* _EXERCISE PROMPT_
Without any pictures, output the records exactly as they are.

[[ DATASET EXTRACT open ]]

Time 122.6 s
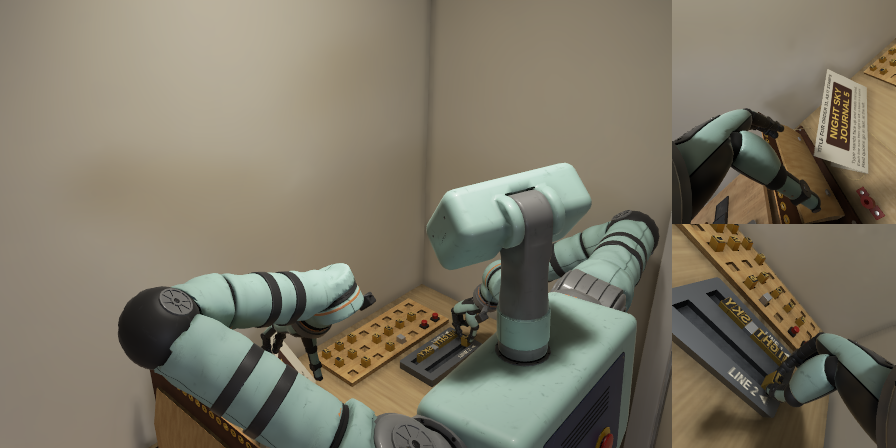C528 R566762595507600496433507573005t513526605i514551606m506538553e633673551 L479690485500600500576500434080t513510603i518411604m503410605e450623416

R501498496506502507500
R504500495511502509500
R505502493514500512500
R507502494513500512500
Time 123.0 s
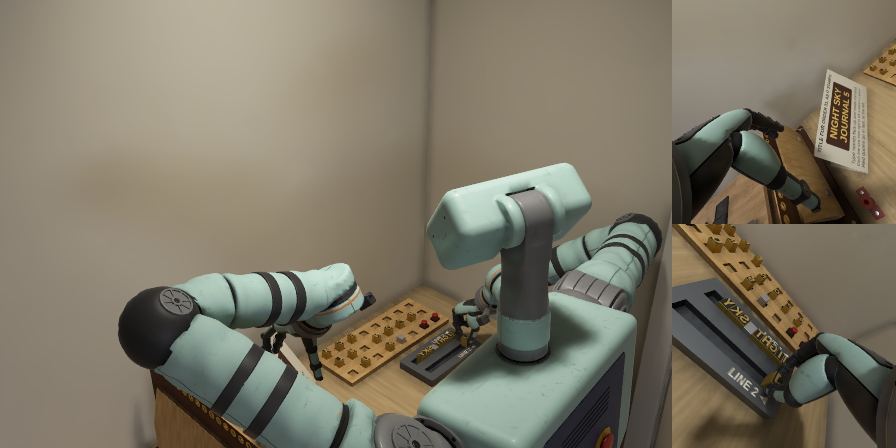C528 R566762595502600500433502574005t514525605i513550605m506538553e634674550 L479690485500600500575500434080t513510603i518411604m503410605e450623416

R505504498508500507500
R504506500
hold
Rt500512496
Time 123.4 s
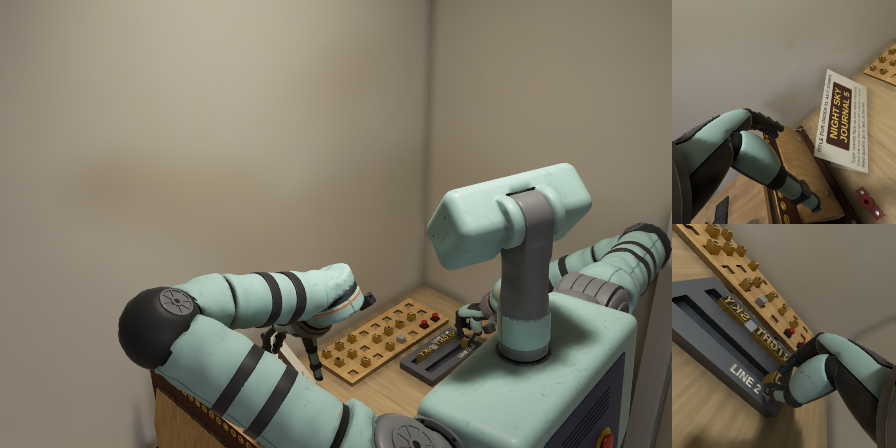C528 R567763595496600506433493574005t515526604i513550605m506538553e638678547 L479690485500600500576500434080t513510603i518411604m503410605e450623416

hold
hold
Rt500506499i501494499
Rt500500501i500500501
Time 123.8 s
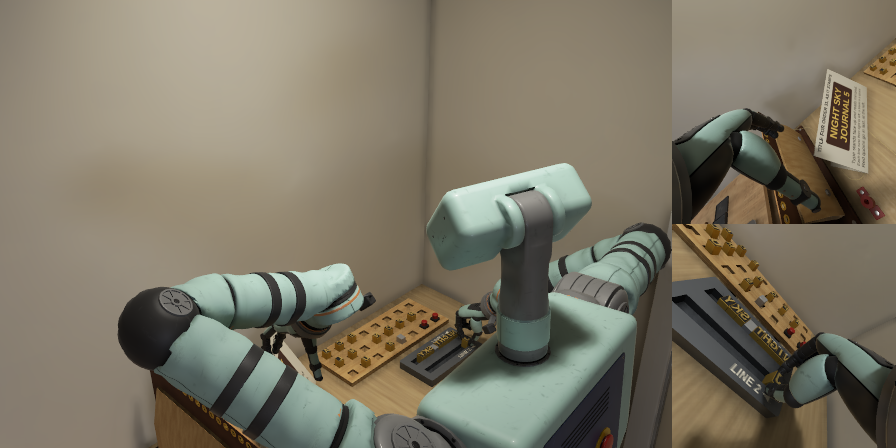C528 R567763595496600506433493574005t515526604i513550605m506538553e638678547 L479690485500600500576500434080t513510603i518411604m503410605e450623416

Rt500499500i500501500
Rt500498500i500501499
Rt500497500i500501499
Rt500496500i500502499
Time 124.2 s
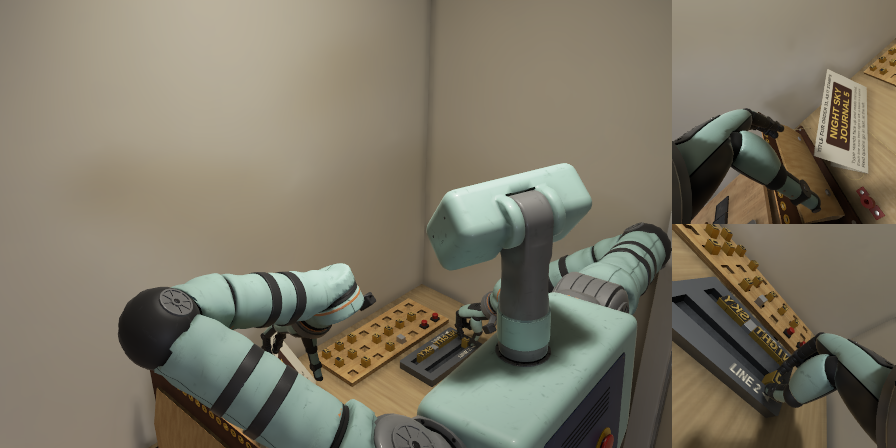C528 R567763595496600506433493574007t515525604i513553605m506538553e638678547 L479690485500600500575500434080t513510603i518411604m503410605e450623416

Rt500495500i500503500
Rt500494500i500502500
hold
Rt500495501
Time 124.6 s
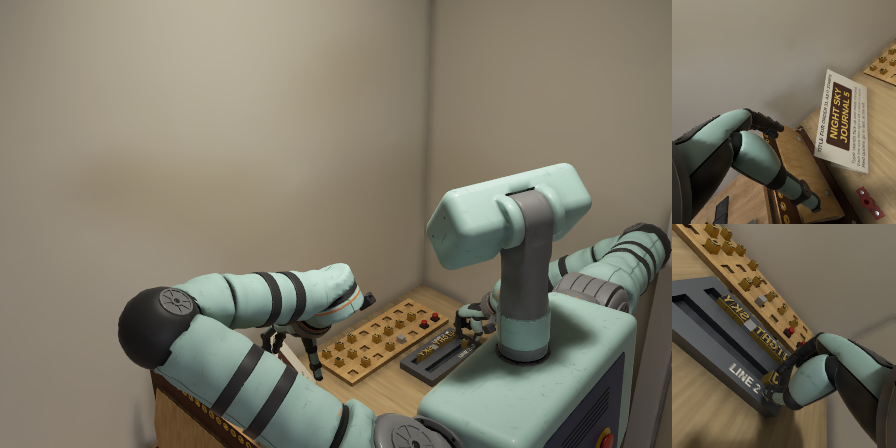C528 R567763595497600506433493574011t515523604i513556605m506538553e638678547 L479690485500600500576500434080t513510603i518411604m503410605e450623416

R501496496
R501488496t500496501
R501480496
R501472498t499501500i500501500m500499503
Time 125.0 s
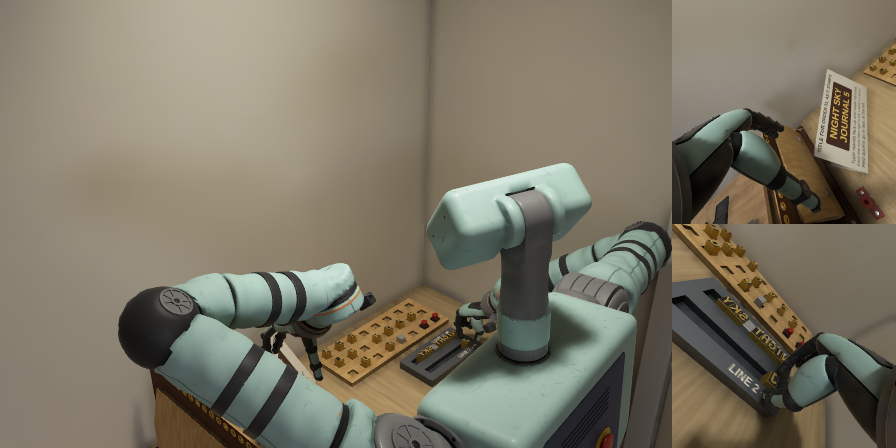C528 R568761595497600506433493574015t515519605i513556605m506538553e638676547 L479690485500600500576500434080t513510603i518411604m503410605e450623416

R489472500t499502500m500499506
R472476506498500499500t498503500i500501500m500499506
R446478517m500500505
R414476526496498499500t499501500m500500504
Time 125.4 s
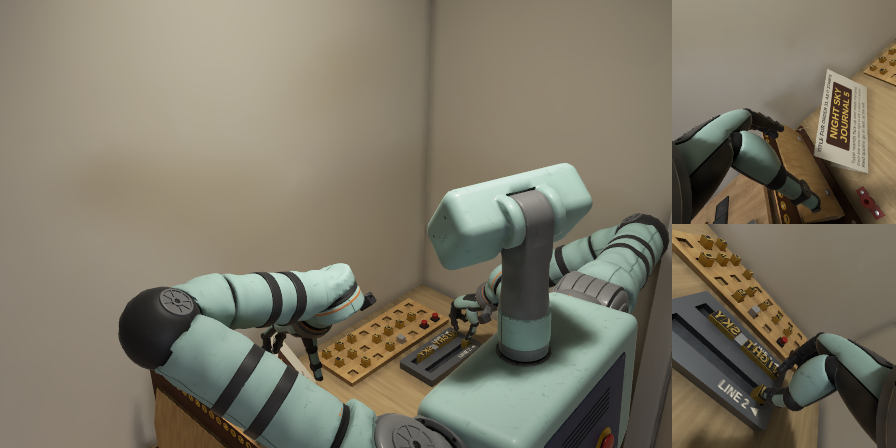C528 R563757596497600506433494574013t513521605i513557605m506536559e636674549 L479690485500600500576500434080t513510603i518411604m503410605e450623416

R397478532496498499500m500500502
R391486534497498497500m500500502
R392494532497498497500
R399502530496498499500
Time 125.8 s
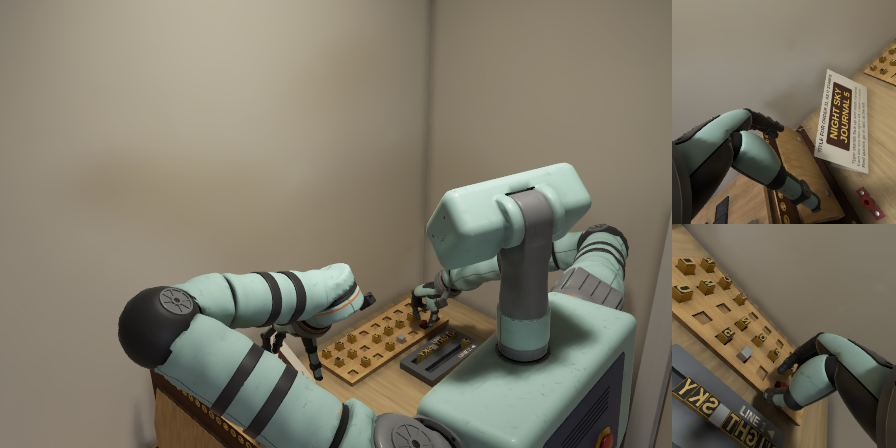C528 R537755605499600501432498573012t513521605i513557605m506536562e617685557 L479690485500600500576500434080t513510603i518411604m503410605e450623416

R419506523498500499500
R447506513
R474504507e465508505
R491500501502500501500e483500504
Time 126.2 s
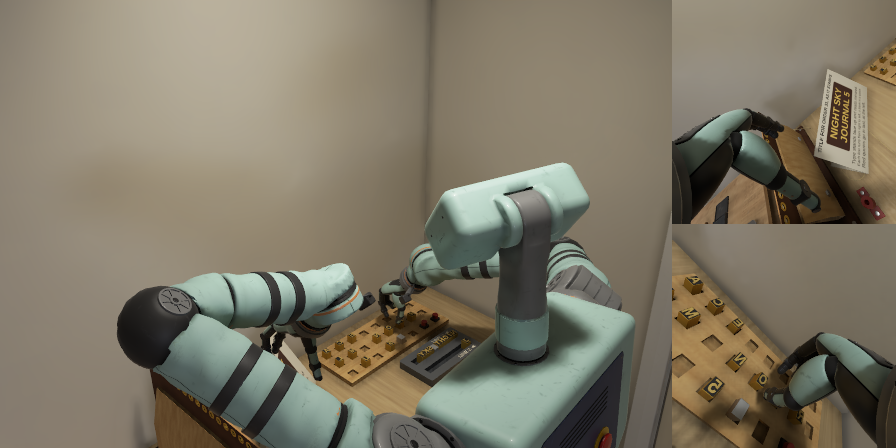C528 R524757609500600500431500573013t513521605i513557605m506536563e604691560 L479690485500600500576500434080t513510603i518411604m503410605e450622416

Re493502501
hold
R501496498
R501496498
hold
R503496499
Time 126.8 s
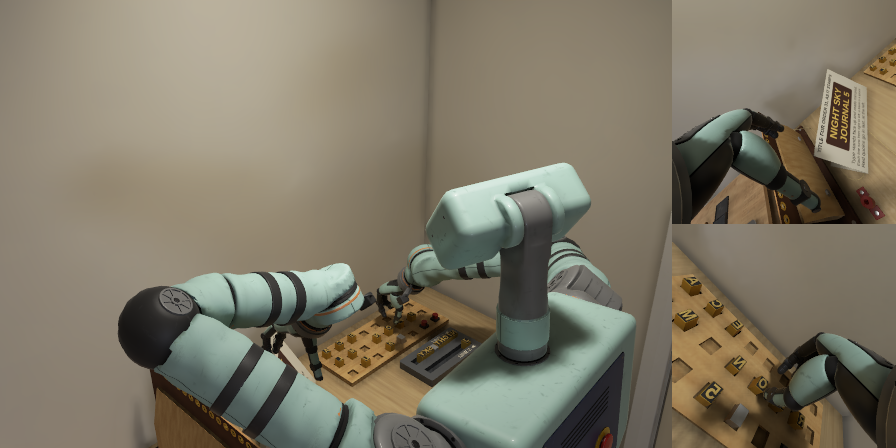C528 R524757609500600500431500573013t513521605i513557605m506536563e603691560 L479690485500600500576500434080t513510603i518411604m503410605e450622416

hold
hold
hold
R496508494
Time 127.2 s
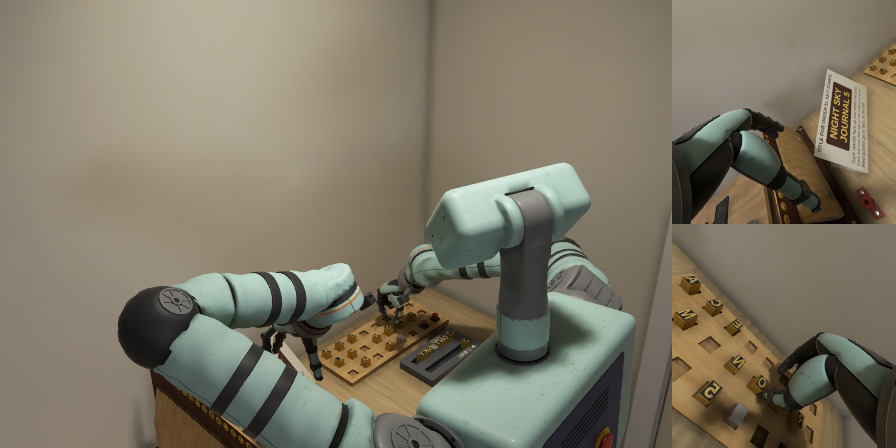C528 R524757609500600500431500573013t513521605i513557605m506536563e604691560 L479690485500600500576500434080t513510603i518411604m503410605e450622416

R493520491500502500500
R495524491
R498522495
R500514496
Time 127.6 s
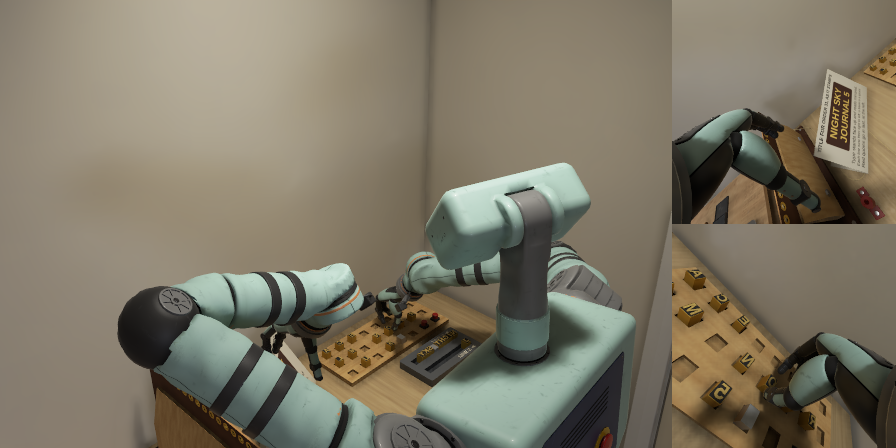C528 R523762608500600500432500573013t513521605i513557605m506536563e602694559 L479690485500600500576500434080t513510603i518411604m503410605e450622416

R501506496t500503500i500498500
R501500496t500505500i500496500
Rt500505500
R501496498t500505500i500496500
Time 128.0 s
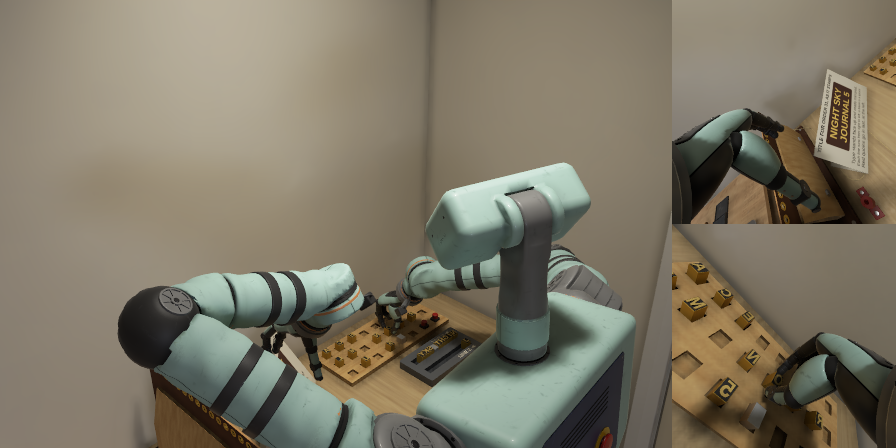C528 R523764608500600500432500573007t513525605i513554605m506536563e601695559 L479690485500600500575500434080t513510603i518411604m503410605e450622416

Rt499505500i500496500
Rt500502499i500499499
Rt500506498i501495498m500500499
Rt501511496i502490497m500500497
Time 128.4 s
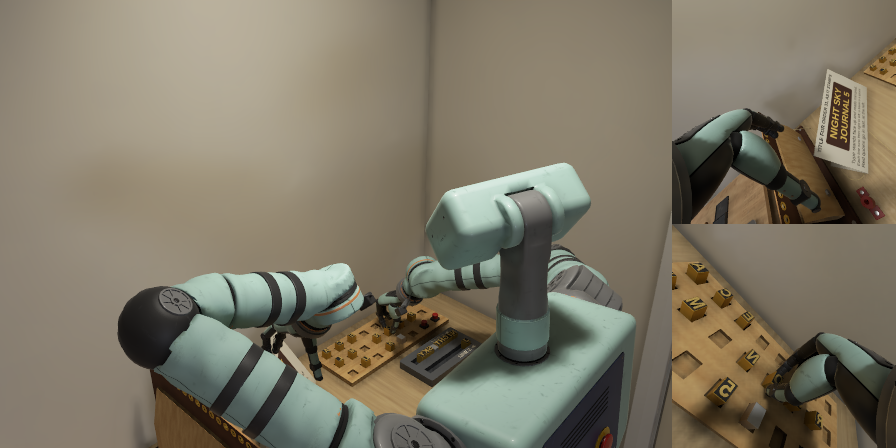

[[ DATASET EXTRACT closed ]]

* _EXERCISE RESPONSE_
Time 122.6 s
C528 R566762595507600496433507573005t513526605i514551606m506538553e633673551 L479690485500600500576500434080t513510603i518411604m503410605e450623416

R501498496506502507500
R504500495511502509500
R505502493514500512500
R507502494513500512500
Time 123.0 s
C528 R566762595502600500433502574005t514525605i513550605m506538553e634674550 L479690485500600500575500434080t513510603i518411604m503410605e450623416

R505504498508500507500
R504506500
hold
Rt500512496
Time 123.4 s
C528 R567763595496600506433493574005t515526604i513550605m506538553e638678547 L479690485500600500576500434080t513510603i518411604m503410605e450623416

hold
hold
Rt500506499i501494499
Rt500500501i500500501
Time 123.8 s
C528 R567763595496600506433493574005t515526604i513550605m506538553e638678547 L479690485500600500576500434080t513510603i518411604m503410605e450623416

Rt500499500i500501500
Rt500498500i500501499
Rt500497500i500501499
Rt500496500i500502499
Time 124.2 s
C528 R567763595496600506433493574007t515525604i513553605m506538553e638678547 L479690485500600500575500434080t513510603i518411604m503410605e450623416

Rt500495500i500503500
Rt500494500i500502500
hold
Rt500495501
Time 124.6 s
C528 R567763595497600506433493574011t515523604i513556605m506538553e638678547 L479690485500600500576500434080t513510603i518411604m503410605e450623416

R501496496
R501488496t500496501
R501480496
R501472498t499501500i500501500m500499503
Time 125.0 s
C528 R568761595497600506433493574015t515519605i513556605m506538553e638676547 L479690485500600500576500434080t513510603i518411604m503410605e450623416

R489472500t499502500m500499506
R472476506498500499500t498503500i500501500m500499506
R446478517m500500505
R414476526496498499500t499501500m500500504
Time 125.4 s
C528 R563757596497600506433494574013t513521605i513557605m506536559e636674549 L479690485500600500576500434080t513510603i518411604m503410605e450623416

R397478532496498499500m500500502
R391486534497498497500m500500502
R392494532497498497500
R399502530496498499500
Time 125.8 s
C528 R537755605499600501432498573012t513521605i513557605m506536562e617685557 L479690485500600500576500434080t513510603i518411604m503410605e450623416

R419506523498500499500
R447506513
R474504507e465508505
R491500501502500501500e483500504
Time 126.2 s
C528 R524757609500600500431500573013t513521605i513557605m506536563e604691560 L479690485500600500576500434080t513510603i518411604m503410605e450622416

Re493502501
hold
R501496498
R501496498
hold
R503496499
Time 126.8 s
C528 R524757609500600500431500573013t513521605i513557605m506536563e603691560 L479690485500600500576500434080t513510603i518411604m503410605e450622416

hold
hold
hold
R496508494
Time 127.2 s
C528 R524757609500600500431500573013t513521605i513557605m506536563e604691560 L479690485500600500576500434080t513510603i518411604m503410605e450622416

R493520491500502500500
R495524491
R498522495
R500514496
Time 127.6 s
C528 R523762608500600500432500573013t513521605i513557605m506536563e602694559 L479690485500600500576500434080t513510603i518411604m503410605e450622416

R501506496t500503500i500498500
R501500496t500505500i500496500
Rt500505500
R501496498t500505500i500496500
Time 128.0 s
C528 R523764608500600500432500573007t513525605i513554605m506536563e601695559 L479690485500600500575500434080t513510603i518411604m503410605e450622416

Rt499505500i500496500
Rt500502499i500499499
Rt500506498i501495498m500500499
Rt501511496i502490497m500500497
Time 128.4 s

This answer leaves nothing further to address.